Epinephrine impairs insulin release by a mechanism distal to calcium mobilization. Similarity to lipoxygenase inhibitors

SA Metz
Division of Clinical Pharmacology, University of Colorado School of Medicine, Denver 80262.

The mechanisms that enable epinephrine (EPI) and lipoxygenase inhibitors to impede insulin secretion are unknown. We examined the possibility that EPI inhibits Ca2+ fluxes as its major mechanism by studying 45Ca efflux from prelabeled, intact rat islets. EPI (2.5 x 10(-7) to 1 x 10(-5) M) inhibited insulin release induced by the influx of extracellular Ca2+ (46 mM K+) or the mobilization of intracellular Ca2+ stores (2 mM Ba2+), but it did not reduce the 45Ca efflux stimulated by either agonist. EPI also nullified insulin release induced by isobutylmethylxanthine or dibutyryl cAMP, with minimal or no effects on 45Ca efflux, and blocked the insulinotropic effects of 12-O-tetradecanoylphorbol-13-acetate (a direct activator of protein kinase C), which is believed primarily to sensitize the exocytotic apparatus to Ca2+ without mobilizing additional Ca2+. Previously we reported that similar effects were induced by inhibitors of pancreatic islet lipoxygenase.

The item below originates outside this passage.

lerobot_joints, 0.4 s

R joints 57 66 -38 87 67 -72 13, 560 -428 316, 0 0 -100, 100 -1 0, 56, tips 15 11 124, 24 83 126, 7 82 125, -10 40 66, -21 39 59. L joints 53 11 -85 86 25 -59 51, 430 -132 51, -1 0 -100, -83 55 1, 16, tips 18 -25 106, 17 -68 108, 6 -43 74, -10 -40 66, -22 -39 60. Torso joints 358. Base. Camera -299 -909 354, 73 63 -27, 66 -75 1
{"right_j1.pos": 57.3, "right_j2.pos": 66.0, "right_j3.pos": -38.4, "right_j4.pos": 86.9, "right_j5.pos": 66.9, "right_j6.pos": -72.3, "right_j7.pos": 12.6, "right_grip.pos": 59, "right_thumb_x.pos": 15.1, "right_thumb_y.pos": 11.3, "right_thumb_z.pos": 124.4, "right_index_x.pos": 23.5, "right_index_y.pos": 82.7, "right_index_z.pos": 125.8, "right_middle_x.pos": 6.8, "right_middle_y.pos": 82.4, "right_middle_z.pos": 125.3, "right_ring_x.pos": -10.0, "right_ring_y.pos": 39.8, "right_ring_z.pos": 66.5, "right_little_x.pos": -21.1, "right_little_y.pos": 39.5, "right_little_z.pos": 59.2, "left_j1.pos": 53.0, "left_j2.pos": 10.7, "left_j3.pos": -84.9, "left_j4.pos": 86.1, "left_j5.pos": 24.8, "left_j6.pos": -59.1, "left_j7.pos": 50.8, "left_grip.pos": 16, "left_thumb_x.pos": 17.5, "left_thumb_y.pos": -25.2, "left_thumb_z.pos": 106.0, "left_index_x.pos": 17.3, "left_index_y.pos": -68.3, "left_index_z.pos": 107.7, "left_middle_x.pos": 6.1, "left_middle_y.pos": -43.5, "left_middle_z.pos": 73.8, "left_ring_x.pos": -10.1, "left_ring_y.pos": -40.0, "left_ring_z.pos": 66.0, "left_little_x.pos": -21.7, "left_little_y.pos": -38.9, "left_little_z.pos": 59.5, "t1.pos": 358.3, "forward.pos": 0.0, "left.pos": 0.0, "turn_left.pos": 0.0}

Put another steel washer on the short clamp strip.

In this study, however, pretreatment with either the alpha 2-adrenergic antagonist yohimbine or pertussis toxin did not block the effects of lipoxygenase inhibitors, although either agent did block the effects of EPI. Thus, EPI, via an alpha 2-receptor mechanism, is able to reduce exocytosis largely distal to, or independent of, changes in Ca2+ flux, cAMP formation or its Ca2+-mobilizing action, or generation of protein kinase C activators. Therefore, EPI may reduce the sensitivity of the exocytotic apparatus to Ca2+. Inhibition of islet lipoxygenase may have a similar effect; however, in this case, the effect would have to be unrelated, or distal, to stimulation of alpha 2-receptors.